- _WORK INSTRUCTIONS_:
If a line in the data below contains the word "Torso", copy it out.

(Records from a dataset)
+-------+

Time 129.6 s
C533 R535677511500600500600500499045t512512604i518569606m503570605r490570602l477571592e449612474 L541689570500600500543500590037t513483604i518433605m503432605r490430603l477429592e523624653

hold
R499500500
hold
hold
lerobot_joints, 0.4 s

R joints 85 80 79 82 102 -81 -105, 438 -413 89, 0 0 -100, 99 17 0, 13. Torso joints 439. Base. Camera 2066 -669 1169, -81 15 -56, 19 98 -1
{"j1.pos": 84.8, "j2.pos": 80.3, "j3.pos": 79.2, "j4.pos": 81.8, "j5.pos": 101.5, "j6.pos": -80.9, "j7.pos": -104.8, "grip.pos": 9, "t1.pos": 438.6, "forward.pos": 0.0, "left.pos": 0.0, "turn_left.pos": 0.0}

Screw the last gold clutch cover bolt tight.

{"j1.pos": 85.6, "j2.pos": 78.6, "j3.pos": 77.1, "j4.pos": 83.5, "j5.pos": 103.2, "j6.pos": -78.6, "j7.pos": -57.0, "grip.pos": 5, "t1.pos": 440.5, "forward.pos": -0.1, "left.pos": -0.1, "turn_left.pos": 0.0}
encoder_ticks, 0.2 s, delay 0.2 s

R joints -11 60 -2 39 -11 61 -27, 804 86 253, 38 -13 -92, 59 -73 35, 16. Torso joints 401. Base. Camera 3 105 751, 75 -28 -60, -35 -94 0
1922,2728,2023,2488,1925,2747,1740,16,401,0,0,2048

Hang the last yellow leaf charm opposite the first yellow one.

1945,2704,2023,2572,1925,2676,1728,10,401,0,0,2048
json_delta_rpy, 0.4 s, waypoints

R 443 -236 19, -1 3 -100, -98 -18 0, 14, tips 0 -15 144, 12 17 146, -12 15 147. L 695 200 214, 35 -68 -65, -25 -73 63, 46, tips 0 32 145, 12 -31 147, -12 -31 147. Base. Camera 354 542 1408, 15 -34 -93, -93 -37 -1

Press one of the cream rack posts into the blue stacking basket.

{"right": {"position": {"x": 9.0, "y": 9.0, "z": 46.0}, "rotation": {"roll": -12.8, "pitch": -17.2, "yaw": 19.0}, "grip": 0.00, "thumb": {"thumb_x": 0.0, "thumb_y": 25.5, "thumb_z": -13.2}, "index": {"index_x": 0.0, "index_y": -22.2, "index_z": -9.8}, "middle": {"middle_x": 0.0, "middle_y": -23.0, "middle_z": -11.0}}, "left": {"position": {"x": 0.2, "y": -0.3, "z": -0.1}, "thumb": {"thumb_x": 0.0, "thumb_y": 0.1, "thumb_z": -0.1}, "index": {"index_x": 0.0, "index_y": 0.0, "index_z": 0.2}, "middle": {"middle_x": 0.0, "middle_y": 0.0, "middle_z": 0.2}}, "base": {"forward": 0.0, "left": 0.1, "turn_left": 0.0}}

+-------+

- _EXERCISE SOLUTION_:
R joints 85 80 79 82 102 -81 -105, 438 -413 89, 0 0 -100, 99 17 0, 13. Torso joints 439. Base. Camera 2066 -669 1169, -81 15 -56, 19 98 -1
R joints -11 60 -2 39 -11 61 -27, 804 86 253, 38 -13 -92, 59 -73 35, 16. Torso joints 401. Base. Camera 3 105 751, 75 -28 -60, -35 -94 0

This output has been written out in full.